I'd argue that believers of all three religions, each holding that
humankind is no mere molecular accident, should agree on a host of
issues, including the unacceptable growing inequality of world
incomes, the need to protect the natural environment, human dignity,
and the necessity for peace and genuine harmony among all peoples and
nations.
Christianity
The rise of Christian fundamentalism, says Armstrong, parallels that
of the two other religions, although I'll only mention a couple of
features she cites of the American experience with it.
The 1787 constitution of the Unites States does not mention God at
all; the First Amendment formally separated religion from the state.
By the middle of the 19th century, however, most Americans had become
Christian. The American Evangelicals, who seek a "righteous empire"
based on Godly, not Enlightenment, concepts, became increasingly
influential in the early part of the 20th century.

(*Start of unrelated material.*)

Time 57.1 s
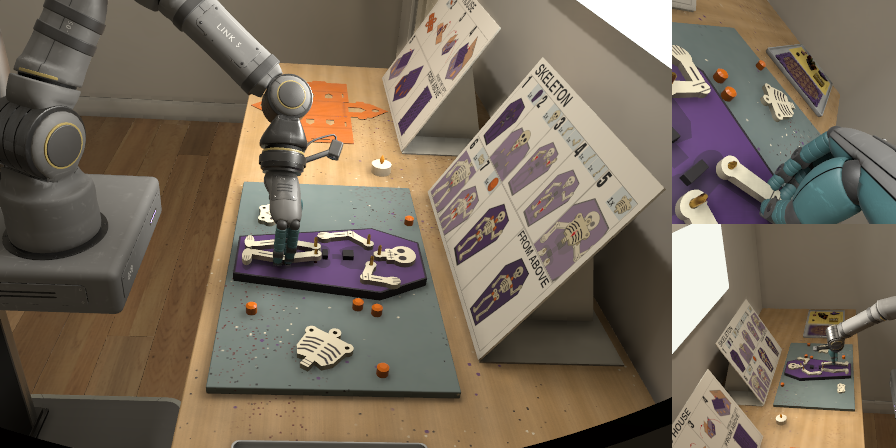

As Armstrong puts it, fundamentalism in all three faiths "exists in a
symbiotic relationship with an aggressive liberalism or secularism,
and under attack, increasingly becomes more extreme, bitter and
excessive." During the 1960's and the 1970's in the U.S., faced with
such an ethos, Protestant fundamentalists grew more vocal. One of
their major concerns was that the First Amendment was to protect
religion from the state, not vice versa.
Post September 11
The author's conclusion in Battle for God is that fundamentalists in
all three religions have succeeded in rescuing their respective faiths
from attempts to privatize or to suppress each of them. Fundamentalism
is now part of the modern world, she concludes, and is here to stay.
Armstrong: "…the liberal myth that humanity is progressing to an ever
more enlightened and tolerant state looks as fantastic as any of the
other millennial myths we have considered in this book. Without the
constraints of a higher mystical truth, reason can on occasion become
demonic and count views that are as great, if not greater, than any of
the atrocities perpetrated by fundamentalists."
Armstrong wrote her book before the events of September 11th, but some
of the related points she makes still seem valid. First, liberals and
fundamentalists in all three faiths must build bridges and attempt to
avoid future confrontations. Each side must try to understand what
motivates the other. Fundamentalists must develop a more compassionate
assessment of their opponents to be true to their religion's
traditions. Secularists, says Armstrong, "must be more faithful to the
benevolence, tolerance and respect for humanity which characterizes
modern culture at its best, and address themselves more emphatically
to the fears, anxieties, and needs which so many of their
fundamentalist neighbours experience and which no society can safely
ignore."
Conclusion
Finally, a quote from a speech by His Highness, the Aga Khan, given in
India a number of years ago: "In the troubled times in which we live,
it is important to remember, and honour, a vision of a pluralistic
society. Tolerance, openness and understanding towards other people's
cultures, social structures, values and faiths are now essential to
the very survival of an interdependent world. Pluralism is no longer
simply an asset or a prerequisite for progress and development; it is
vital to our existence. Never perhaps more so than at the present
time, must we renew with vigour our creative engagement in
revitalizing shared heritage through collaborative ventures such as
the project we are inaugurating today."
I close with a brief word of prayer: God of mercy; as we gather to
celebrate your gift of love we recall with sorrow the times when we
forget you and are divided one from the other. How often our
thoughts, our words, and our actions, have betrayed the goodness you
have shown to us. Forgive us, merciful God. Mend what is broken.
Heal the wounded relationships that separate us form you and one
another.
* In fact, the nature of the event was such that only the briefest
mention was made of the paper, but I think I indicated that would be
available on my website for those interested.